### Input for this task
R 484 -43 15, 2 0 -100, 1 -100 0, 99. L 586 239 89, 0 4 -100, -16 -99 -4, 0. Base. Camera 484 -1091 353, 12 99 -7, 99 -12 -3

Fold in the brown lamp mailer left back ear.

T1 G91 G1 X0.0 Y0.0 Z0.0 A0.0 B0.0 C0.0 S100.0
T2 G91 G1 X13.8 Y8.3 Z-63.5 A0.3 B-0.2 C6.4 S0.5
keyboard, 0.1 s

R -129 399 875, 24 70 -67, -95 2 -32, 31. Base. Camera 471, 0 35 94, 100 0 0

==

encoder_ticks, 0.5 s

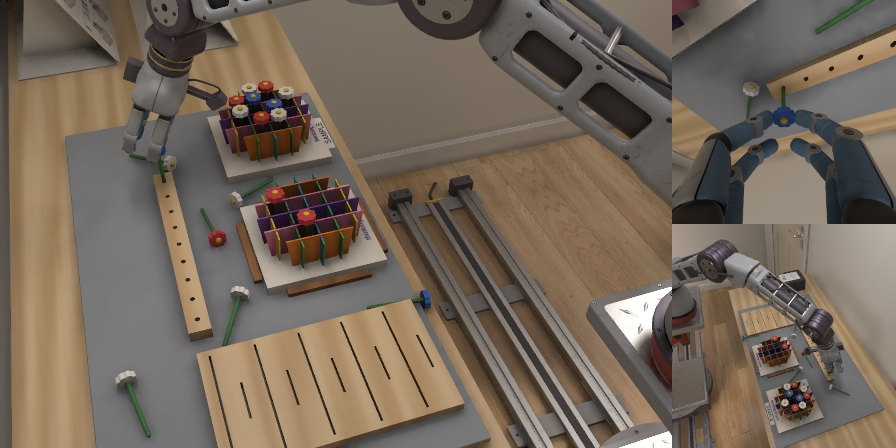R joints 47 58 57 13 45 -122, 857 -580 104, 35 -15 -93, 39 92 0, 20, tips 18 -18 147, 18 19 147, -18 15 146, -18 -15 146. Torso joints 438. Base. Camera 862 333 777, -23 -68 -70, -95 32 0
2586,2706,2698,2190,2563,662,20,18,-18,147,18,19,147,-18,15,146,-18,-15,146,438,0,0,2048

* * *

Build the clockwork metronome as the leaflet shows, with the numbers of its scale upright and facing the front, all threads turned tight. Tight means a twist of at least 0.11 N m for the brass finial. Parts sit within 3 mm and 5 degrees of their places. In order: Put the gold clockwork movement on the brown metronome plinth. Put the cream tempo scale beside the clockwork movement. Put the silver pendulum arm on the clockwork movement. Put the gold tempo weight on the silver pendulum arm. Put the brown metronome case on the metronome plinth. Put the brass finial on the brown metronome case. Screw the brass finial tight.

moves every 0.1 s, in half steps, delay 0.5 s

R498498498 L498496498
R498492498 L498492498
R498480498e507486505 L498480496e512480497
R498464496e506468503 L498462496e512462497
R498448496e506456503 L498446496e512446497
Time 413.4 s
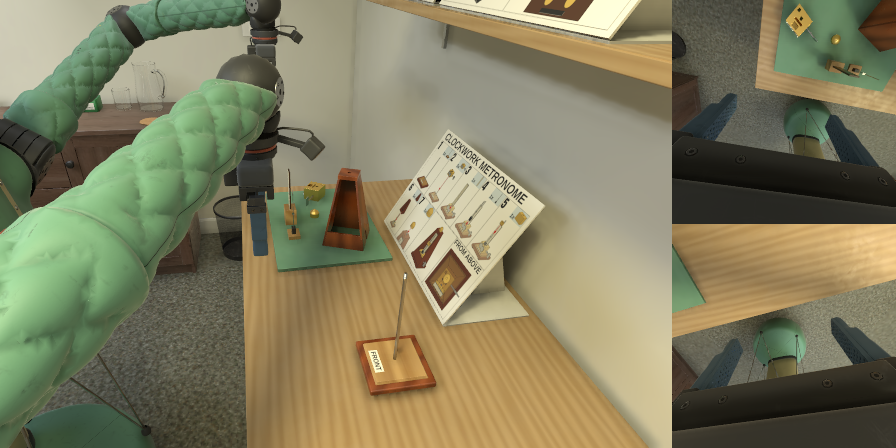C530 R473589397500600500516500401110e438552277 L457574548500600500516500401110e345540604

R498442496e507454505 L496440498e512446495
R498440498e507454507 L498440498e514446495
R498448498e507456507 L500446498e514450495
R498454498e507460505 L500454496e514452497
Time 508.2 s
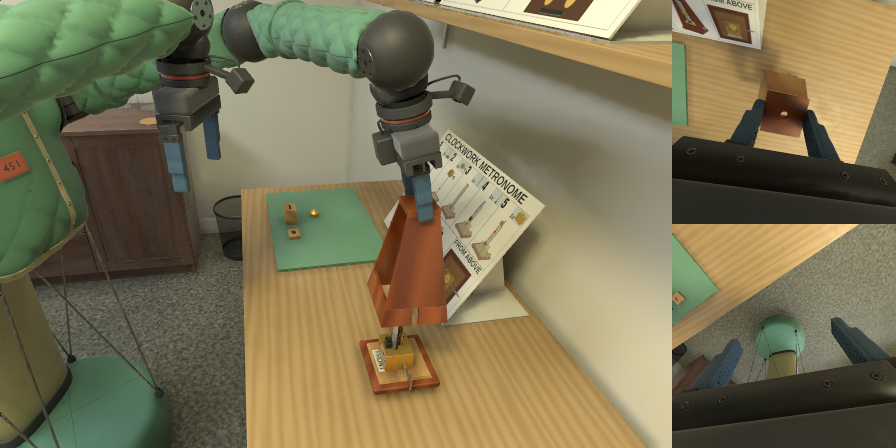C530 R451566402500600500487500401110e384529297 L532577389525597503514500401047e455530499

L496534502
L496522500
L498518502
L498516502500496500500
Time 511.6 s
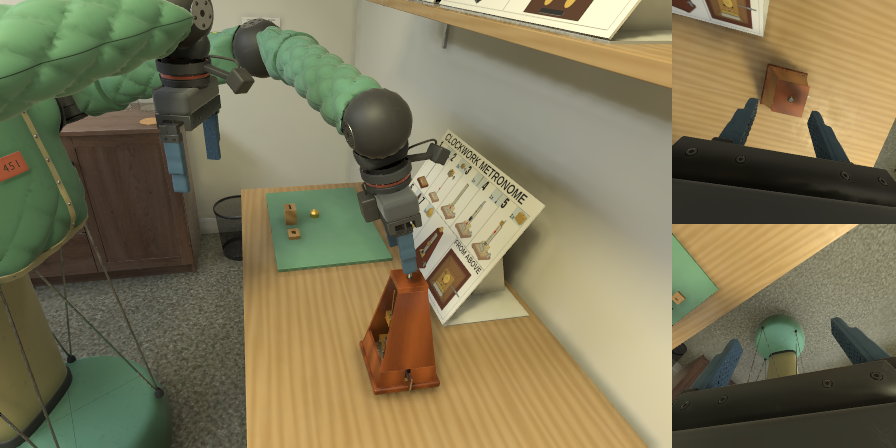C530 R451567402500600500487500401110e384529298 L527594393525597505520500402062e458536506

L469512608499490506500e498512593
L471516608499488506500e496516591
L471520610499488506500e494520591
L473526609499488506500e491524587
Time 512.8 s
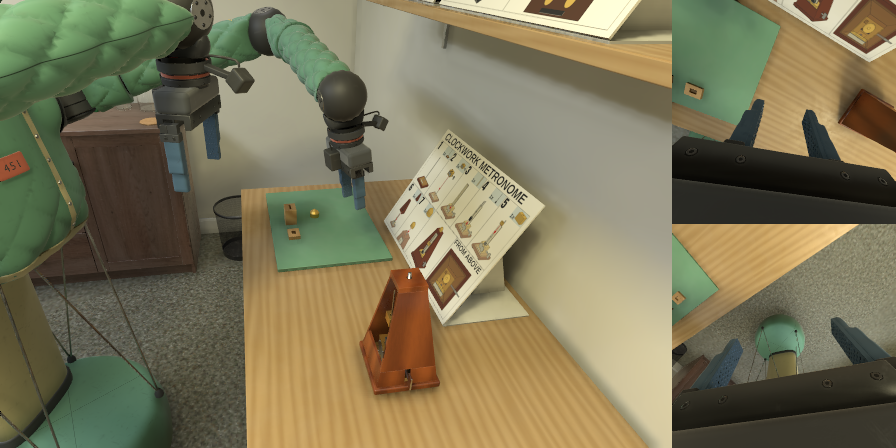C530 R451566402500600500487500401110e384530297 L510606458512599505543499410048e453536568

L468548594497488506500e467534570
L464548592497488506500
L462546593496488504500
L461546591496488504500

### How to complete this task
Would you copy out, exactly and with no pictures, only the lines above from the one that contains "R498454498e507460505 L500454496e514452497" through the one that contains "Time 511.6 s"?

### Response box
R498454498e507460505 L500454496e514452497
Time 508.2 s
C530 R451566402500600500487500401110e384529297 L532577389525597503514500401047e455530499

L496534502
L496522500
L498518502
L498516502500496500500
Time 511.6 s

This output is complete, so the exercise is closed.